For anyone sailing the cyber seas solo, such fears are probably quite well founded.

“In some sense, it has gotten worse for the individual,” according to Doug Jacobson at ISEAGE. The focus there is on large networks, not home computers, and “as we build better fences – which is what we tend to do as humans, we build fences and stand behind them – attackers tend to target the individuals.”

Typically, hackers are out to swipe information or to use individual computers as part of a spam-sending network. The bigger and faster the network, the more appealing it is to people with nefarious intentions. For example, “here at Iowa State, they like to grab our computers to store pirated movies, because we have a high-speed network,” Jacobson said.

According to IronPort Systems, a Web security products provider, we’re up to 120 billion spam messages worldwide every day. In 2007, “more than 83 percent of spam contained a URL to a rogue Web server,” the company says on its Web site, and URL-based viruses increased 250 percent.

“Many administrators believe they have secured their infrastructures, and that spam is nothing more than an irritant,” IronPort says. “The truth: Spam is being used as a gateway, designed to lure users to dangerous sites.”

Even at a university stocked with students who grew up with computers and sprinkled with world-class computer experts, “all it takes is one person to make that one mistake,” Jacobson said, and eventually someone does.

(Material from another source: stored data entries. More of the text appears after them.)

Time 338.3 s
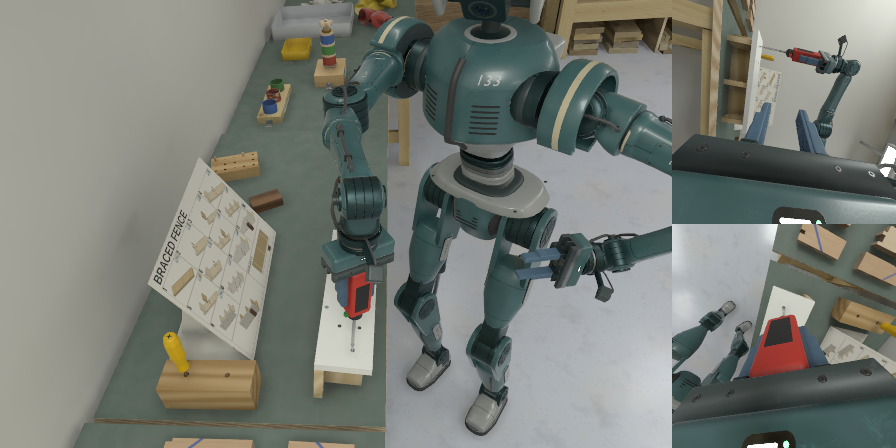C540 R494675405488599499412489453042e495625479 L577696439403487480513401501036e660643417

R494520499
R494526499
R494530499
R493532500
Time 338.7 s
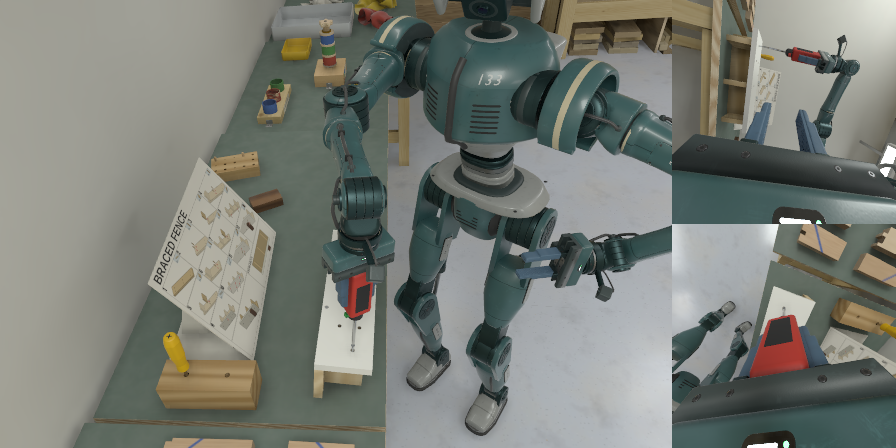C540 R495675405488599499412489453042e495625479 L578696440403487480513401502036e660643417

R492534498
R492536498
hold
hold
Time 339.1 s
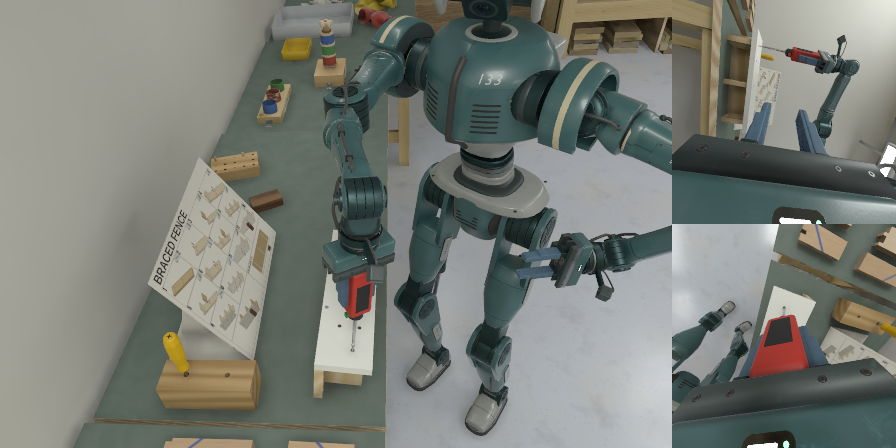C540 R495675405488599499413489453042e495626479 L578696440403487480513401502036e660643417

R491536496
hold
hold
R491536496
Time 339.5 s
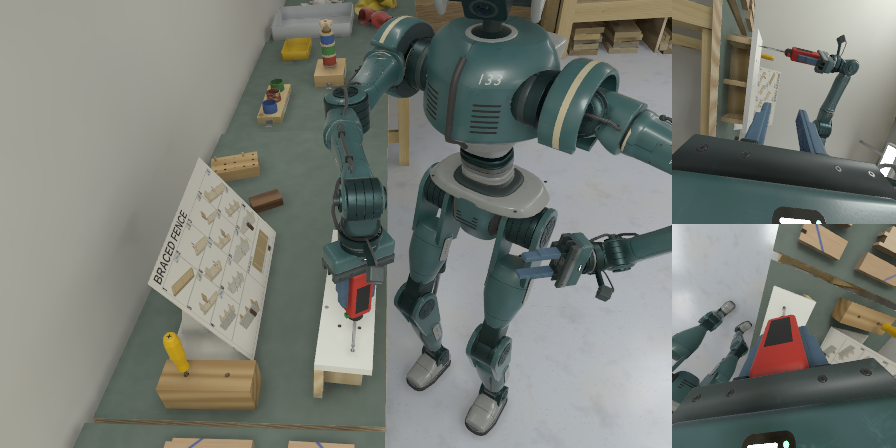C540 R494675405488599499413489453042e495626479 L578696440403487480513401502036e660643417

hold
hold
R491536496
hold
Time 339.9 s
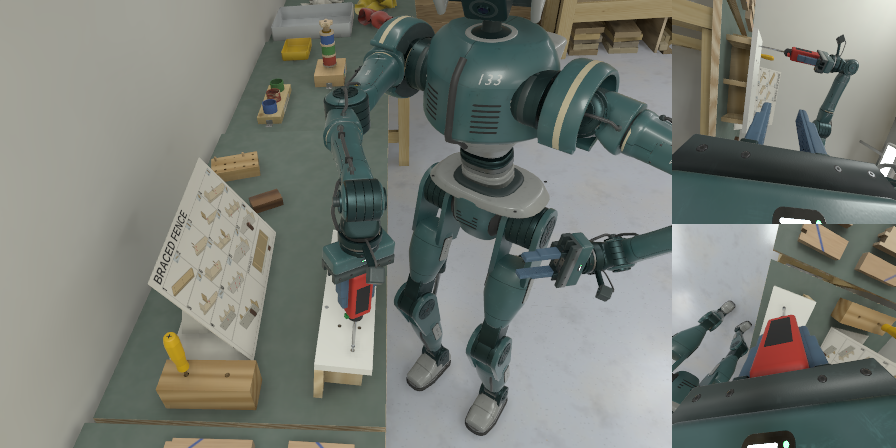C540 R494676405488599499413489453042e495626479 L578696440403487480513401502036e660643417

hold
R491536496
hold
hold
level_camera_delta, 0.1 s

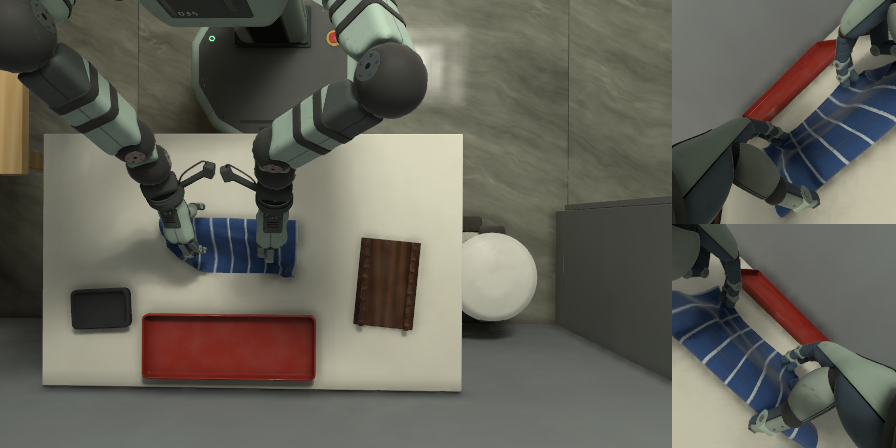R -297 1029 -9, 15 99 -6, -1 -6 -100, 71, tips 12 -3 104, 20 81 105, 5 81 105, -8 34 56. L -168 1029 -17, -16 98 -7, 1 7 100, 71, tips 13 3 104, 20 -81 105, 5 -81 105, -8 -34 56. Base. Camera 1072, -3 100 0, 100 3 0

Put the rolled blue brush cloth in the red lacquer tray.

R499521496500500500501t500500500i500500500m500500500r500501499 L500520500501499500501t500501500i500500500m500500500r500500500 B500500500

Security definitely sounds like a growth industry, and ISU seems to be in position to take in lots of grant money. Many universities conduct computer security research, but Jacobson said ISU is among the leaders.

“Iowa State is one of the top five” universities in the field, he claimed. The National Security Agency has designated about 85 colleges and universities as centers of excellence, and ISU is the only school from our state on the list. “We were one of the first seven to be certified,” Jacobson said.

Not only does this specialty bring in federal money, but students all over the world, including members of the military in Europe and Asia, take ISU courses in computer security online, Jacobson said.

It would have been terrific if Iowa State University had patented that first computer and made Central Iowa rich when the information revolution began. But at least we’re cashing in on phase two.